Former Lithuanian foreign minister Gabrielius Landsbergis recently put it plainly: “Lithuania never joined the U.S.S.R. Moscow illegally occupied our territory, so we resisted until we restored our independence, and the Red Army went back home. We’re not ‘post-Soviet’.” A better description, he said, would be “never-Soviet.”

Vladimir Putin’s regime has made this distortion of Russia’s imperial history — and the manipulation of the terms used to describe it — a central pillar of its foreign policy. These distortions are used to justify aggression against Ukraine and to undermine the sovereignty of the Baltic states. Framing Soviet rule as a benign “multicultural experiment,” and labelling formerly occupied nations as “post-Soviet” risks legitimizing the very disinformation that fuels Kremlin imperialism. In both education and information warfare, the accuracy of terminology is critically important. Words matter.

The project’s blanket characterization of Canadian communities as “post-Soviet populations” is not only inaccurate, it’s deeply offensive. My nephew, born in Estonia in the early 2000s to an Estoniаn-Canadian father and now studying in Canada, is not “post-Soviet.” Neither are the tens of thousands of Canadians of Baltic, Ukrainian, Georgian or Central Asian heritage whose families were displaced, terrorized and brutalized by Soviet Russian occupation. This kind of labelling reeks of Western academic chauvinism. It erases the lived trauma of colonization and flattens survivors and their descendants into a vague, ahistorical category — stripping them of agency, dignity and identity.
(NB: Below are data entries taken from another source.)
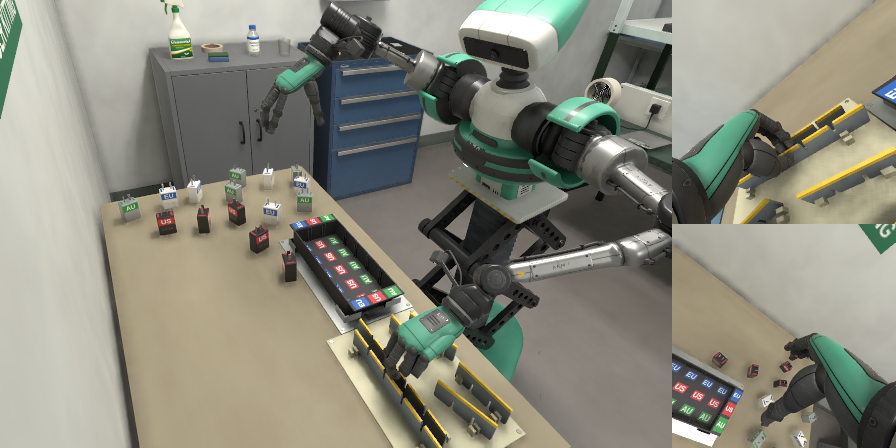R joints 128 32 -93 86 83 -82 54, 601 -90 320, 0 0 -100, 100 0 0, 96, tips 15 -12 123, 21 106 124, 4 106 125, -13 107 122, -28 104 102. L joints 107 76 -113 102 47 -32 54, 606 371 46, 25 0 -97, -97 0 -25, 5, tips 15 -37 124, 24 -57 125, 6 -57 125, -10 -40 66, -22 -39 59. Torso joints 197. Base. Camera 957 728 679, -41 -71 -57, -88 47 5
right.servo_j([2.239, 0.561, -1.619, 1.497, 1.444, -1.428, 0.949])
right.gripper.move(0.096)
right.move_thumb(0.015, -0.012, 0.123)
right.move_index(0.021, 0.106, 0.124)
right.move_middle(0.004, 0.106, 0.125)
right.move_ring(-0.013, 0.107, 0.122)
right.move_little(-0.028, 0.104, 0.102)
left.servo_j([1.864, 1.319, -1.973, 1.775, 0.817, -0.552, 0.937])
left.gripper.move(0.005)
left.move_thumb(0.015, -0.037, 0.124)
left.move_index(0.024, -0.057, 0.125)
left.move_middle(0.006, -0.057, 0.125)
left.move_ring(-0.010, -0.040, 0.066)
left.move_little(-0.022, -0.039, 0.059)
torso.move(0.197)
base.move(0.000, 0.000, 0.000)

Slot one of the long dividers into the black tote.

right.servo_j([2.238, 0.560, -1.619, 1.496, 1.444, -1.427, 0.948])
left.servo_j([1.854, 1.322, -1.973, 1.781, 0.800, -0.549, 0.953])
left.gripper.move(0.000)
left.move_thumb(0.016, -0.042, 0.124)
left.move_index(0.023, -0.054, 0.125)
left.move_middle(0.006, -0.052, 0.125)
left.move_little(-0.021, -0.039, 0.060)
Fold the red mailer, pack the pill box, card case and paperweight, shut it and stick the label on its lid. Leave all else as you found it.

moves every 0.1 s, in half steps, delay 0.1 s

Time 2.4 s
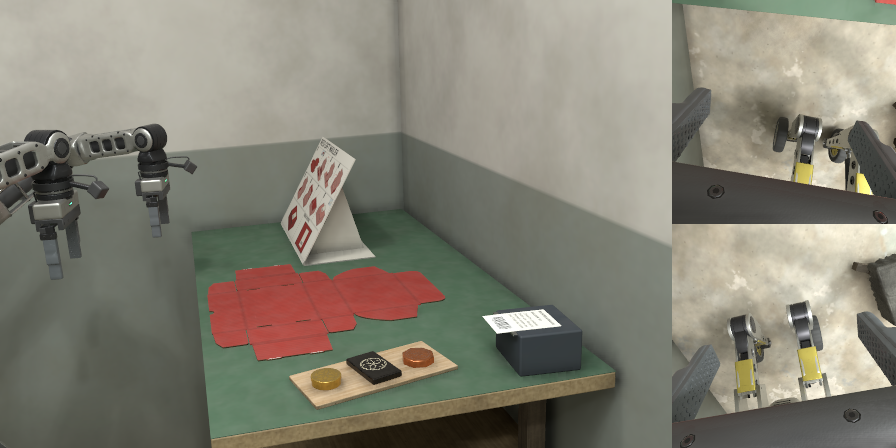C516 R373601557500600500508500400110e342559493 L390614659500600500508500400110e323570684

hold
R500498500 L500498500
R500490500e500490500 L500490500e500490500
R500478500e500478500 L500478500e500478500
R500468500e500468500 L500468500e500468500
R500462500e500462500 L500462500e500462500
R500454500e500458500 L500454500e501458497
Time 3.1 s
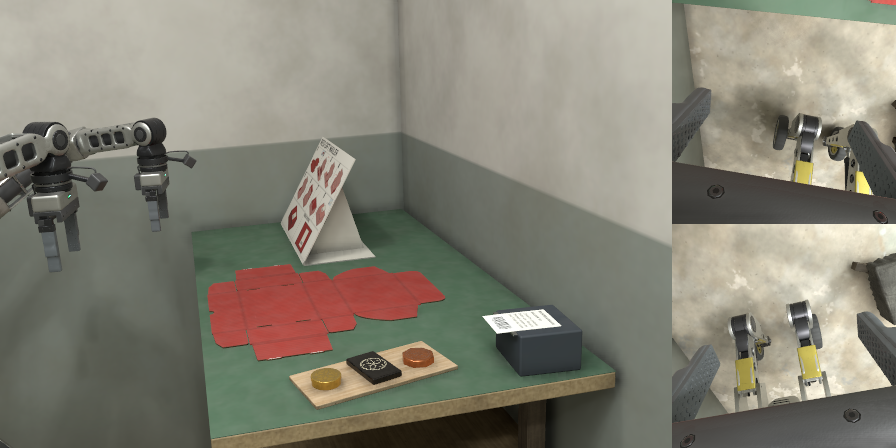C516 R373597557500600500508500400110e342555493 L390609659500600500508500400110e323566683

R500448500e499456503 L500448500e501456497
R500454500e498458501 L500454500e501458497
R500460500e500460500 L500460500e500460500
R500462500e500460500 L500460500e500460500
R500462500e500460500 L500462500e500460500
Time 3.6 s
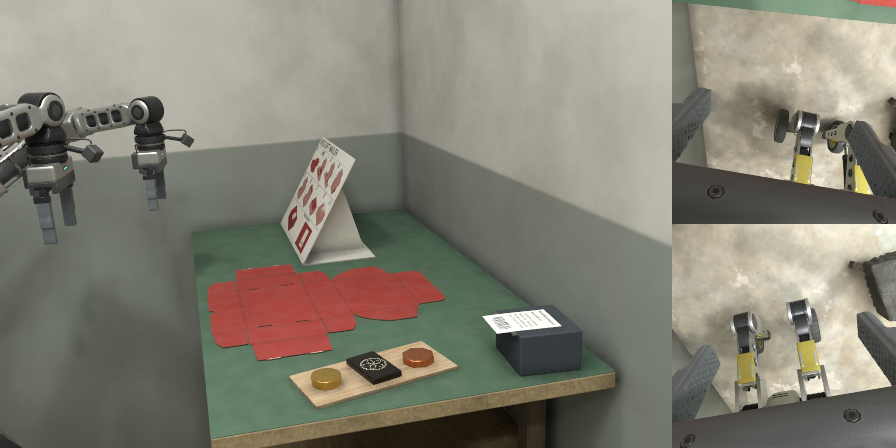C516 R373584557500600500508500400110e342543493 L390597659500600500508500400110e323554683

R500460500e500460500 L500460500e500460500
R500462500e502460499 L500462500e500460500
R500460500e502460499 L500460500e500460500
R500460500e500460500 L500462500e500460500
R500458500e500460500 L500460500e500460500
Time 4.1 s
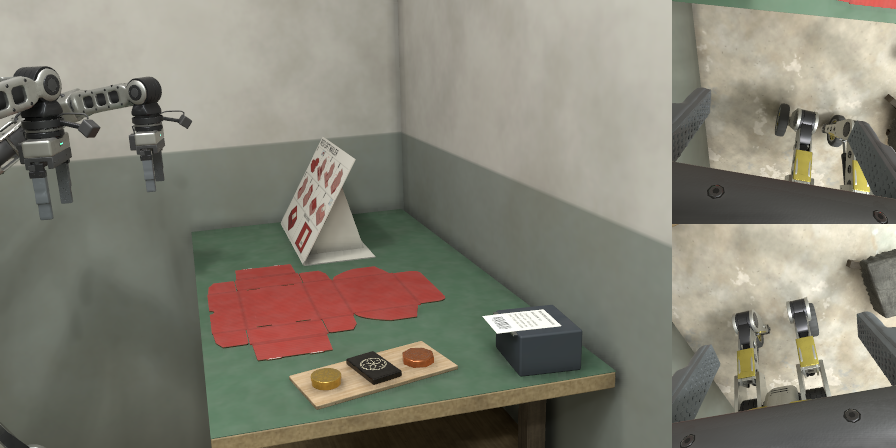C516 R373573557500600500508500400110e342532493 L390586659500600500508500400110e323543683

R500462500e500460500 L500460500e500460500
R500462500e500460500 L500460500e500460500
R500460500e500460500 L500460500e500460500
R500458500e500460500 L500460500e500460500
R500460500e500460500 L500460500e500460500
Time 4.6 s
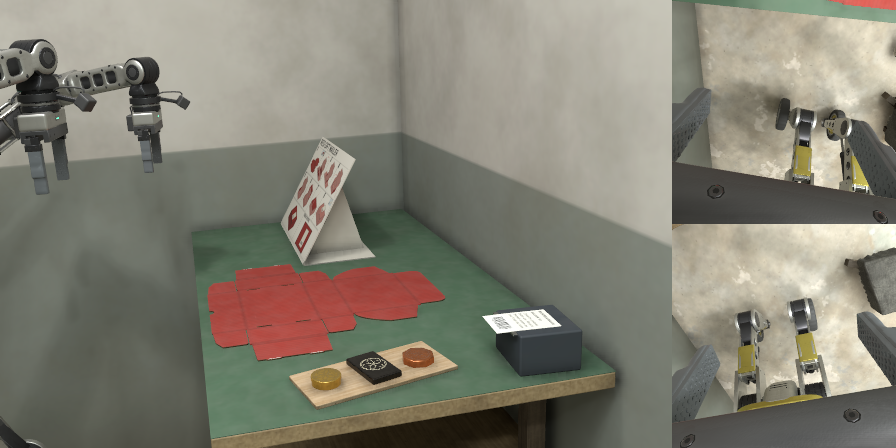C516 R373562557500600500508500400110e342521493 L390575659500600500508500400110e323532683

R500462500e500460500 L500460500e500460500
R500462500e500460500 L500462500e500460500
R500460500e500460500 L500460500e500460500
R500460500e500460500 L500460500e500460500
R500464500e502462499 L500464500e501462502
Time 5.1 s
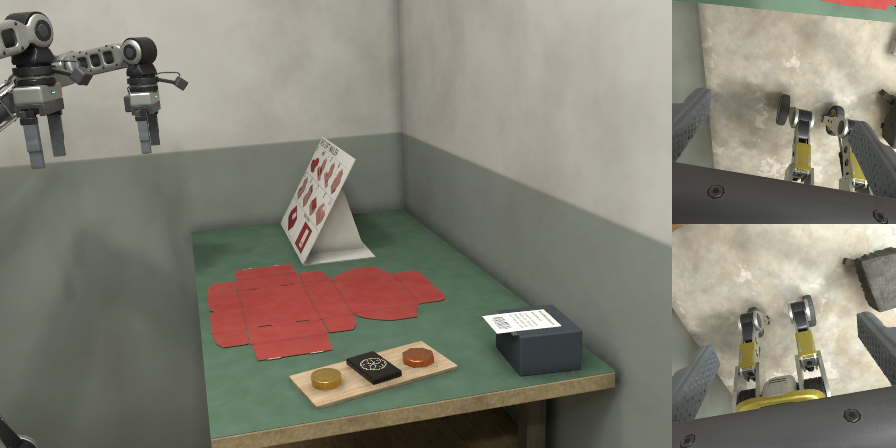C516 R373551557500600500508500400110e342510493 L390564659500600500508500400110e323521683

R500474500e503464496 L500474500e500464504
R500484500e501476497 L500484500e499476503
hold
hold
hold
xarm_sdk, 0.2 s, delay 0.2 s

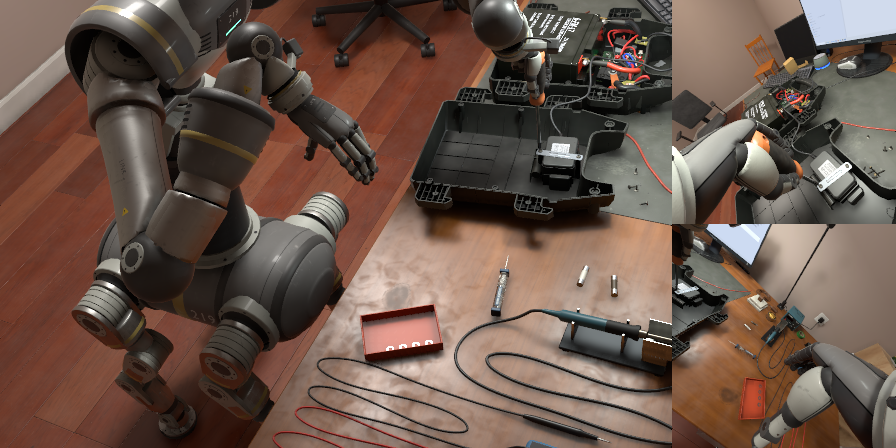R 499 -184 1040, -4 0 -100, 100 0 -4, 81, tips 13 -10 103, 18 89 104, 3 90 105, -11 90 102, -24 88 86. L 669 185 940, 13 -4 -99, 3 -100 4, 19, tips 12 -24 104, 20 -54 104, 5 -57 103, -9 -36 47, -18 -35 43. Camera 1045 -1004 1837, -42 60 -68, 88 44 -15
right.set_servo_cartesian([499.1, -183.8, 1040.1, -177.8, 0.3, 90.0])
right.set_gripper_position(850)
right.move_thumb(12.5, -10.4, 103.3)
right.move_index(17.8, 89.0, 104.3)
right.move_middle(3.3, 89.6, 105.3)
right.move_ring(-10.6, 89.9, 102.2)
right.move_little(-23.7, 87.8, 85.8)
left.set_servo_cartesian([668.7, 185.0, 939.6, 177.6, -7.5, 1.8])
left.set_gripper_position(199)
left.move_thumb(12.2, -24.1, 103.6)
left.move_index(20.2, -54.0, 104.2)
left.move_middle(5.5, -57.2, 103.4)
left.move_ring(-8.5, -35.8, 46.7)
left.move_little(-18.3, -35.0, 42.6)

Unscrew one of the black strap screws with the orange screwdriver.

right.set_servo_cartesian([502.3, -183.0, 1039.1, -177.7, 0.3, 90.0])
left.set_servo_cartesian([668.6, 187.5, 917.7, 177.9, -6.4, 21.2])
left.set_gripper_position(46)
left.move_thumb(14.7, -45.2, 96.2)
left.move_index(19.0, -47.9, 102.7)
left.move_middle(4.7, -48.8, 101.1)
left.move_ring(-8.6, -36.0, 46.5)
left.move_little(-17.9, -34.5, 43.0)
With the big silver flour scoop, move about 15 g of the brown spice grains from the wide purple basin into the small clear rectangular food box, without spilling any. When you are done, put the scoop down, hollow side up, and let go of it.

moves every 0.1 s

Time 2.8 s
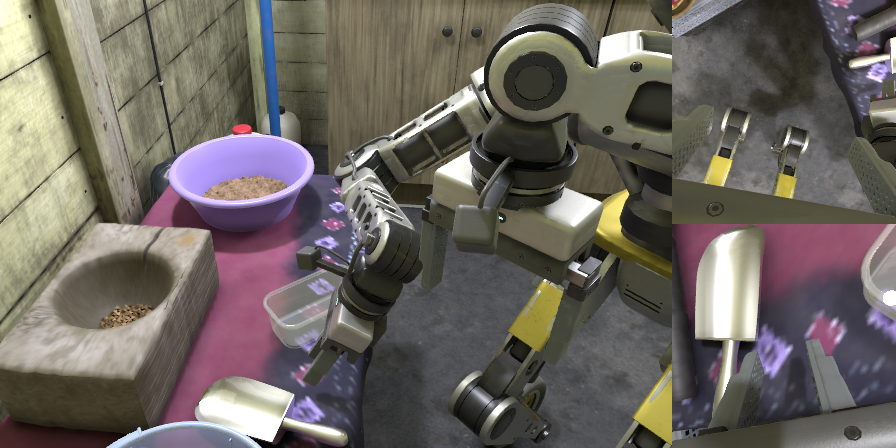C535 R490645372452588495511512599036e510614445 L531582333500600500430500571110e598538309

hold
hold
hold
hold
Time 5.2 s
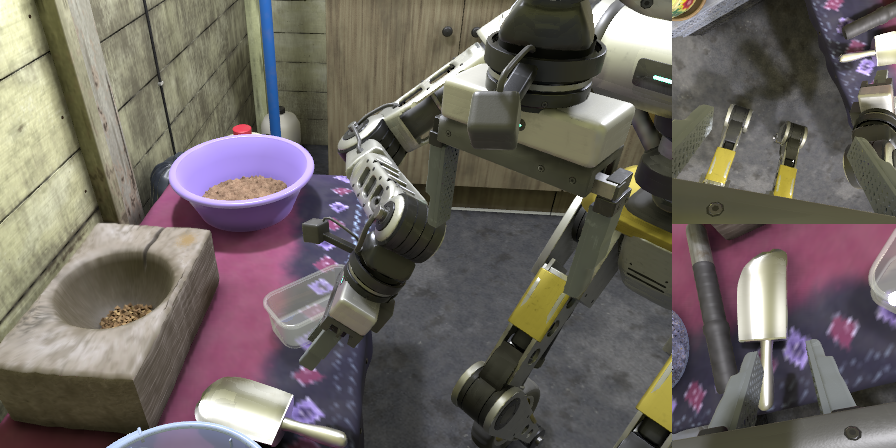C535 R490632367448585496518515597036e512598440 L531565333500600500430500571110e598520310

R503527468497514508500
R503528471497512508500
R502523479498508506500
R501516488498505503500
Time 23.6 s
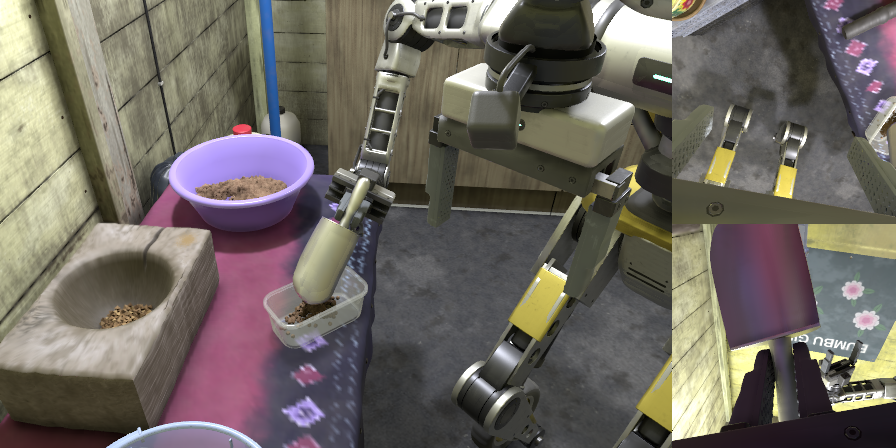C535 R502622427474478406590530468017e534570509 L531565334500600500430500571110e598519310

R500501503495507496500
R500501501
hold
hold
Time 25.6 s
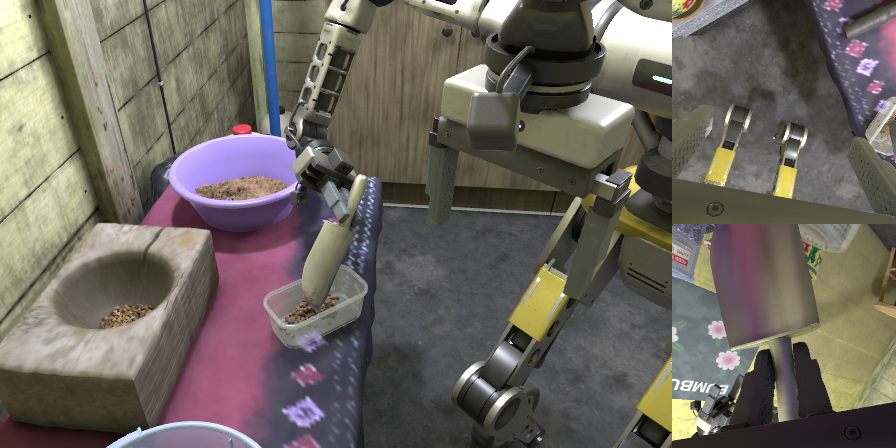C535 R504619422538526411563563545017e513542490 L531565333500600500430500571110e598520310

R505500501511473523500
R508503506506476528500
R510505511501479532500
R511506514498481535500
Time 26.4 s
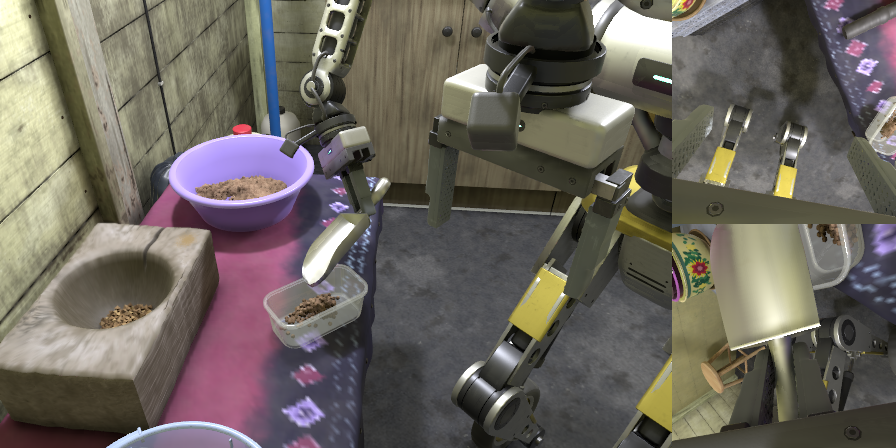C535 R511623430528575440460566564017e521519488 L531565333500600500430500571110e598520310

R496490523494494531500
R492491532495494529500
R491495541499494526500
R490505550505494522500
Most troublingly, this project is federally funded through the Social Sciences and Humanities Research Council (SSHRC). In response to criticism from the Lithuanian Embassy, SSHRC President Ted Hewitt defended the project on grounds of “academic freedom.” But academic freedom does not extend to legitimizing historical falsehoods, especially those that harm communities or align with authoritarian propaganda.

The University of Toronto must acknowledge and apologize for the flaws in this project and not double down on them. In a letter responding to concerns raised by Lithuania’s Ambassador to Canada, Egidijus Meilūnas, OISE Vice-Dean Creso Sá claimed that the “primary aim” of the project is to “deepen understanding” of diaspora communities. This is a laudable goal. But it cannot be achieved by distorting historical truths or marginalizing the very communities the project claims to “understand.”

OISE and SSHRC should instead engage directly with affected communities and experts to develop research that accurately reflects the complex legacy of Soviet colonization and celebrates the resilience of those who resisted it. The contributions of Estonian, Latvian, Lithuanian, Ukrainian and other diaspora groups in Canada should be recognized, not distorted by false generalizations aligned with Kremlin narratives.

Canada has long stood with communities who fled Soviet terror and fought for independence. As a nation that champions sovereignty and freedom, we have a duty to resist careless academic framing that distorts this history and risks misleading future generations.


Marcus Kolga is a senior fellow at the Macdonald-Laurier Institute.